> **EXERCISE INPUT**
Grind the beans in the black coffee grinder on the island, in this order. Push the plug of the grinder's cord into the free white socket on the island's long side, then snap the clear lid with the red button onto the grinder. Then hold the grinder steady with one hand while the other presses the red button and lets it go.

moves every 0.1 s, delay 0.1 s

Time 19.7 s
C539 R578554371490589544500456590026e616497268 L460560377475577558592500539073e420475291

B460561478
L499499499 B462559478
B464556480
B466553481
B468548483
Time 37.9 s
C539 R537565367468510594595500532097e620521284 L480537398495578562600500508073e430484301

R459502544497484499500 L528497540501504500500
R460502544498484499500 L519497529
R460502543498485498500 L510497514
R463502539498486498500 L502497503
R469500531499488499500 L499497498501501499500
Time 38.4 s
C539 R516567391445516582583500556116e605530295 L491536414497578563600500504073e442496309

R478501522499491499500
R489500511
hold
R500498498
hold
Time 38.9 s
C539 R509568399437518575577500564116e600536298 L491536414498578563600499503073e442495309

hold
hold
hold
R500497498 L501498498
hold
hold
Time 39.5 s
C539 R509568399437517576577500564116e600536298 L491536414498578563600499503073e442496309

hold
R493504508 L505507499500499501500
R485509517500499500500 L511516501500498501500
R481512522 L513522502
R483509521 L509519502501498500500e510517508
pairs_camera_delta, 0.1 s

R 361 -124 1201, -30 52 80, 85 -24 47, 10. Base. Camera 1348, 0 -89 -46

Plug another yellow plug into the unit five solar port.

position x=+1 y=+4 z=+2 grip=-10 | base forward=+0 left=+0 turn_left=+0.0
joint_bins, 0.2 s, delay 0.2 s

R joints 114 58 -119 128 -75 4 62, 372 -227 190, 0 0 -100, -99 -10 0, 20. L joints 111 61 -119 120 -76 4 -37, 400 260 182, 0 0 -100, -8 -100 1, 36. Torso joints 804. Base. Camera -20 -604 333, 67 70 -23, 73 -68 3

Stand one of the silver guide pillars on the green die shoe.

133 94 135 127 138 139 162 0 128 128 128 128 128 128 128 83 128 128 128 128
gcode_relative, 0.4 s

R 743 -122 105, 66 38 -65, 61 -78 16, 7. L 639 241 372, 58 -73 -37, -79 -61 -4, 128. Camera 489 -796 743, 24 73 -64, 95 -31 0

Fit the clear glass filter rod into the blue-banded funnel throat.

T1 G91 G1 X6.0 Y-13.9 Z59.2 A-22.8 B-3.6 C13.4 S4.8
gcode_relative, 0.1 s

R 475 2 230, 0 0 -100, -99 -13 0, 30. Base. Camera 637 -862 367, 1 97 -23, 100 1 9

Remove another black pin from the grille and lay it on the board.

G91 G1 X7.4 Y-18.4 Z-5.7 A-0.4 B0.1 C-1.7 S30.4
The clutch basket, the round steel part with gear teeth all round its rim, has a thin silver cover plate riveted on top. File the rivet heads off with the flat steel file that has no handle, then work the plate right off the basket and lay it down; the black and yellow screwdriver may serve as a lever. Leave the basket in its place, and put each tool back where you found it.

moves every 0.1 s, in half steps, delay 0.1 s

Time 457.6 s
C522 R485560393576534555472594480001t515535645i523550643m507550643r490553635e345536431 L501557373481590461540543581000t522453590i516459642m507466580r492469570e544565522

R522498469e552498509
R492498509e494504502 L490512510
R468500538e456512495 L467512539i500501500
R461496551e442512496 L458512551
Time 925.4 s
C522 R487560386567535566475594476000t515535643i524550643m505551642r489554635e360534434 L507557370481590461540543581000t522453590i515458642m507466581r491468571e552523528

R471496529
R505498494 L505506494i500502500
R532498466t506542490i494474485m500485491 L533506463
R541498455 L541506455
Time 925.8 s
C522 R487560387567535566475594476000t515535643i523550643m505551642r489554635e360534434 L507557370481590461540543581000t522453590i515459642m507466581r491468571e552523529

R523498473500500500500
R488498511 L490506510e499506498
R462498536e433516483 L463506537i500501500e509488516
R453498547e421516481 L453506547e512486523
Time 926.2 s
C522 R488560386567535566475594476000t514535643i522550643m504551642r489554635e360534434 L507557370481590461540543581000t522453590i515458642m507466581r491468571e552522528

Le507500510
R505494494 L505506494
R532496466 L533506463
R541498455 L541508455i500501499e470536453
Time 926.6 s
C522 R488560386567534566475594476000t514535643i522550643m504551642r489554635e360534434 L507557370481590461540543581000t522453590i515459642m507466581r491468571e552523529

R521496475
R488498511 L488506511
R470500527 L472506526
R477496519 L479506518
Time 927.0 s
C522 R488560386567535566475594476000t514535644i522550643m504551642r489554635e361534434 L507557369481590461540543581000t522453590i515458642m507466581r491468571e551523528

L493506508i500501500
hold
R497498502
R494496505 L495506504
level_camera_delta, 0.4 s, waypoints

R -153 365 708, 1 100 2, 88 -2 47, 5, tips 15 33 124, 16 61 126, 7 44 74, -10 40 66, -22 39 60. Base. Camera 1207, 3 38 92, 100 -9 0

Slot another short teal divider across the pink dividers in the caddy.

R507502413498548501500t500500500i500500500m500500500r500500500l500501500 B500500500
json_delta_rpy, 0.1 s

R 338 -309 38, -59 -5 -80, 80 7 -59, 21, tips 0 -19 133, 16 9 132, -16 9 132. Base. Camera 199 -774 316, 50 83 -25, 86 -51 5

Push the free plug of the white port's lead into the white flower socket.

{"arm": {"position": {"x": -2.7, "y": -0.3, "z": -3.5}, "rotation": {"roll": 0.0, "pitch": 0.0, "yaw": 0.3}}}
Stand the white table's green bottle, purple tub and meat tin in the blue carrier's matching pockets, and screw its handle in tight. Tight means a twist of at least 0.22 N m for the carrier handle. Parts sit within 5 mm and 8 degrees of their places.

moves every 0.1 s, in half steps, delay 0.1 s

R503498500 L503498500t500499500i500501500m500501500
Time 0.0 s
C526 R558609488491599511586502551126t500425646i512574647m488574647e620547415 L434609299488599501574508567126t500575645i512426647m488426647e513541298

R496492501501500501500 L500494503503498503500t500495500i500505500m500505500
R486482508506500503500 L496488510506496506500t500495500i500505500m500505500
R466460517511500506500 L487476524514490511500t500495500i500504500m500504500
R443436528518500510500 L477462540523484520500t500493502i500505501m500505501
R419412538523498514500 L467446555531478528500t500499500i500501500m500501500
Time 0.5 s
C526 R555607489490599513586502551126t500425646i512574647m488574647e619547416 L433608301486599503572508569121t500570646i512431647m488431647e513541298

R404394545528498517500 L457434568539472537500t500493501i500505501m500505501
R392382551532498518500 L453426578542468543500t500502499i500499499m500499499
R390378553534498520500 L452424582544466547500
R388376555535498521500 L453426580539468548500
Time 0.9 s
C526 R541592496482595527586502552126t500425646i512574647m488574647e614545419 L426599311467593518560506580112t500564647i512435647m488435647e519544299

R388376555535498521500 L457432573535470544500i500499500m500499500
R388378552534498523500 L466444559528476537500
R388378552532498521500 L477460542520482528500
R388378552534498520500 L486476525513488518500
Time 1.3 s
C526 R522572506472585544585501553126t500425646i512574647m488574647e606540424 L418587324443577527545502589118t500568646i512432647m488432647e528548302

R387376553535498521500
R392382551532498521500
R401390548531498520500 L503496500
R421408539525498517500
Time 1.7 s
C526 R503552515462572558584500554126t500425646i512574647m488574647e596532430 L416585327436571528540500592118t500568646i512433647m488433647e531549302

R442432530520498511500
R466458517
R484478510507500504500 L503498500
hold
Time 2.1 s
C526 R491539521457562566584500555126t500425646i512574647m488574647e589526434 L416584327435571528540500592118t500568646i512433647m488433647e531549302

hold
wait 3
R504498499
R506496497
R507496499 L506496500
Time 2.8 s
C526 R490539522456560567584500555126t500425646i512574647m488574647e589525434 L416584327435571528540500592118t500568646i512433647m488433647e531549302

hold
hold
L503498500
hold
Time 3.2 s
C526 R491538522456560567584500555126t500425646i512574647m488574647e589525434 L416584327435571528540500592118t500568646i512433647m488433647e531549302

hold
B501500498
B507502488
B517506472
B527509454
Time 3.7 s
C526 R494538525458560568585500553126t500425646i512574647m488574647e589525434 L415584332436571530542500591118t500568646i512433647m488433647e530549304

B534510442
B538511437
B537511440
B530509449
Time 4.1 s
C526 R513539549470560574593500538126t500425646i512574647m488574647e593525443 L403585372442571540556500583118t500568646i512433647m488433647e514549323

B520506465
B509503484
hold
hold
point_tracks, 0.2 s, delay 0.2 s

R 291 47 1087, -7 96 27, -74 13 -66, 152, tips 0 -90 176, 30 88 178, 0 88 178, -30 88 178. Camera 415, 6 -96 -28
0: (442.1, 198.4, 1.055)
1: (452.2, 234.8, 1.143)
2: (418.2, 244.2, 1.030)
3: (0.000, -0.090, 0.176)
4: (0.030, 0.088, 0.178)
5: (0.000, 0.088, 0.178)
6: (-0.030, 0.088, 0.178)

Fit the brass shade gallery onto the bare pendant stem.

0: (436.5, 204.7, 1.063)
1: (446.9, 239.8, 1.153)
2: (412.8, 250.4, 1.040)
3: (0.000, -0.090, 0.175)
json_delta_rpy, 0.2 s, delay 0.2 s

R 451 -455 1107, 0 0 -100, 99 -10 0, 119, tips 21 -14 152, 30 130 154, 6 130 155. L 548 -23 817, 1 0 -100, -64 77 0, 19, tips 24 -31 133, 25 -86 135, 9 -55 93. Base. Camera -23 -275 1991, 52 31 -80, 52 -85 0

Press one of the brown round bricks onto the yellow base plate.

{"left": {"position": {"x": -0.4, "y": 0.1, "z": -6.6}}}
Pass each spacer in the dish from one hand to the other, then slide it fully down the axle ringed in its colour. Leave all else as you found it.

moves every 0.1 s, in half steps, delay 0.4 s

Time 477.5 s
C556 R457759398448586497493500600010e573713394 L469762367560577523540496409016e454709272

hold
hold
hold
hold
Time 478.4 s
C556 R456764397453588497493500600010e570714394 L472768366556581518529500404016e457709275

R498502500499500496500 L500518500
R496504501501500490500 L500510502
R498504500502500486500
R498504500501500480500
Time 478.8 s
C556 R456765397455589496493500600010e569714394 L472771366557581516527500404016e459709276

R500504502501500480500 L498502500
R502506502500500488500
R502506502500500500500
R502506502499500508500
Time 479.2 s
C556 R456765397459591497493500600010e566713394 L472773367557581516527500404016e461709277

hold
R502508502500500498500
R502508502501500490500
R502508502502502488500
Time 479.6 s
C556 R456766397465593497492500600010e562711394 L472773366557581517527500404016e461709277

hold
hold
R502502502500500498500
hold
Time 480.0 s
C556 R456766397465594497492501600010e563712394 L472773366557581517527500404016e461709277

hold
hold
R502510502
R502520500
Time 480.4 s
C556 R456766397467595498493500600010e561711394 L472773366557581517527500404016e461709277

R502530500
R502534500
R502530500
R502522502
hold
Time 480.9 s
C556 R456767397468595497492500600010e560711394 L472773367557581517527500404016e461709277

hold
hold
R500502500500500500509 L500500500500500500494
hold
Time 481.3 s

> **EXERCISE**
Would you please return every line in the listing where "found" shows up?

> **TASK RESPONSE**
The clutch basket, the round steel part with gear teeth all round its rim, has a thin silver cover plate riveted on top. File the rivet heads off with the flat steel file that has no handle, then work the plate right off the basket and lay it down; the black and yellow screwdriver may serve as a lever. Leave the basket in its place, and put each tool back where you found it.
Pass each spacer in the dish from one hand to the other, then slide it fully down the axle ringed in its colour. Leave all else as you found it.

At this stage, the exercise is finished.